Lo llaman rápel porque «caer como una piedra» no suena como jerga militar de verdad. Podía reducir mi velocidad de descenso si no me importaba quemar los guantes, la fricción de las cuerdas cada vez era más intensa, pero hice la mayor parte del descenso en caída libre, tal y como Jack me había enseñado. Todos los objetos caen a la misma velocidad —ya lo demostró Galileo—, pero cuando llevas una mochila de veinte kilos, sin lugar a dudas de la impresión de que estás cayendo más de prisa. Me frené sujetándome con fuerza a la cuerda hasta que mis guantes comenzaron —literalmente— a echar humo cuando me aproximaba al suelo, después flexioné las rodillas al tocar la calzada de cemento y eché a rodar para evitar el impacto y no romperme los tobillos.

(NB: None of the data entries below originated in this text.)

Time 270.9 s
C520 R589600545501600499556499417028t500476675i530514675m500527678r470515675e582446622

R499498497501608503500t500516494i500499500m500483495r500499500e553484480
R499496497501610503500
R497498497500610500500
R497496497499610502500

En un segundo estaba de pie, sujetando la cuerda, mientras Jack descendía. Soltamos las cuerdas, nos quitamos los arneses y nos despedimos de Kreutzer con la mano, pero él ya estaba dando media vuelta con un amplio giro que lo llevaría lejos de Manhattan. Unos instantes después, quedó oculto tras una línea de edificios y el mundo se sumió en un súbito silencio, tan sólo me acompañaban el sonido de mi respiración y el crujido de mi traje. Jack había prohibido expresamente hablar durante esa parte de la misión, por si acaso. Con que un hombre muerto nos viese habríamos fracasado y nuestras vidas estarían condenadas.

El puente se extendía a ambos lados desde nuestra posición, un tendido de hormigón flanqueado de altas torres de hierro. Al este estaba Manhattan, el Upper East Side y, después, Central Park. Nos esperaba una buena caminata. Comenzamos a andar sin decir ni una palabra.